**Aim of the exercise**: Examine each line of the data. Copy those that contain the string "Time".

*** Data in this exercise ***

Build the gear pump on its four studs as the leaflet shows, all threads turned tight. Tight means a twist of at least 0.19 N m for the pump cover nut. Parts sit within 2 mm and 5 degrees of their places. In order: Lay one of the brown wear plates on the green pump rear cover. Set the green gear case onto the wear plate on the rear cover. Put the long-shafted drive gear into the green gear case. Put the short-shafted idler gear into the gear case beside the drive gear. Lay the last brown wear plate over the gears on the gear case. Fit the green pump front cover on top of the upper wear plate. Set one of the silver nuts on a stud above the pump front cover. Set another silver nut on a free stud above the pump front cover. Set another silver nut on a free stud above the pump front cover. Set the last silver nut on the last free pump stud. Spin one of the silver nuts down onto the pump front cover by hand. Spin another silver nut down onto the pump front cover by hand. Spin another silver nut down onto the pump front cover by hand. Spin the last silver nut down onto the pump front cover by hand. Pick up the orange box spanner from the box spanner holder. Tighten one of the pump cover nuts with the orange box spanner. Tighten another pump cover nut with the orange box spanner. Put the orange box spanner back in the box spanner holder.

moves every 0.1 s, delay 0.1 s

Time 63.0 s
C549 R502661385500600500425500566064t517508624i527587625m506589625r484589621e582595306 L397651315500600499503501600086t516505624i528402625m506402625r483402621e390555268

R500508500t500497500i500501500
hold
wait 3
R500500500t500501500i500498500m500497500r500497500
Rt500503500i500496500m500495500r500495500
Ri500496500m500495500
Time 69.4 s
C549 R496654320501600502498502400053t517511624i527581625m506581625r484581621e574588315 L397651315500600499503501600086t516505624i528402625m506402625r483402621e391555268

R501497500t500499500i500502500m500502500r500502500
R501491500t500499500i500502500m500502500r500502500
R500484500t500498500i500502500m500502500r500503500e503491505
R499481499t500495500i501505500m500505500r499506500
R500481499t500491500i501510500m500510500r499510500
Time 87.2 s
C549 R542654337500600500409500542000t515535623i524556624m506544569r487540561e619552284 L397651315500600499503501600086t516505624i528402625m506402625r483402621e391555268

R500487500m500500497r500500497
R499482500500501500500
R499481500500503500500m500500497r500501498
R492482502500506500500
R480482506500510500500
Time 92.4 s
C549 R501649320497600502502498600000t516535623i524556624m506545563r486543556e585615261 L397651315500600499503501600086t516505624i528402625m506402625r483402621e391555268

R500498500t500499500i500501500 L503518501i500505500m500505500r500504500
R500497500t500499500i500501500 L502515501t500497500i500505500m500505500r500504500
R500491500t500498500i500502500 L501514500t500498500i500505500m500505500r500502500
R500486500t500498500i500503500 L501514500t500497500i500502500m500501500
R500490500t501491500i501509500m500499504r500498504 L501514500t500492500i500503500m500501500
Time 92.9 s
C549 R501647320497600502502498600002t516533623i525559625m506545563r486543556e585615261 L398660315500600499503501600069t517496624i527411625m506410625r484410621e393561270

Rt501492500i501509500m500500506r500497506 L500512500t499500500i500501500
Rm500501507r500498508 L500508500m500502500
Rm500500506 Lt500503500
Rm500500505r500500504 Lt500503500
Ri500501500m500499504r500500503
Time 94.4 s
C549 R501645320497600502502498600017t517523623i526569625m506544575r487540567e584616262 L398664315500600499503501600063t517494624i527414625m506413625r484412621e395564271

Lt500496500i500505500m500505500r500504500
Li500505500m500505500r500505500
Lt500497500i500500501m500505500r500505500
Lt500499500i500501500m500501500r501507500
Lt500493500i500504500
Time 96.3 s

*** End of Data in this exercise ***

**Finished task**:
Time 63.0 s
Time 69.4 s
Time 87.2 s
Time 92.4 s
Time 92.9 s
Time 94.4 s
Time 96.3 s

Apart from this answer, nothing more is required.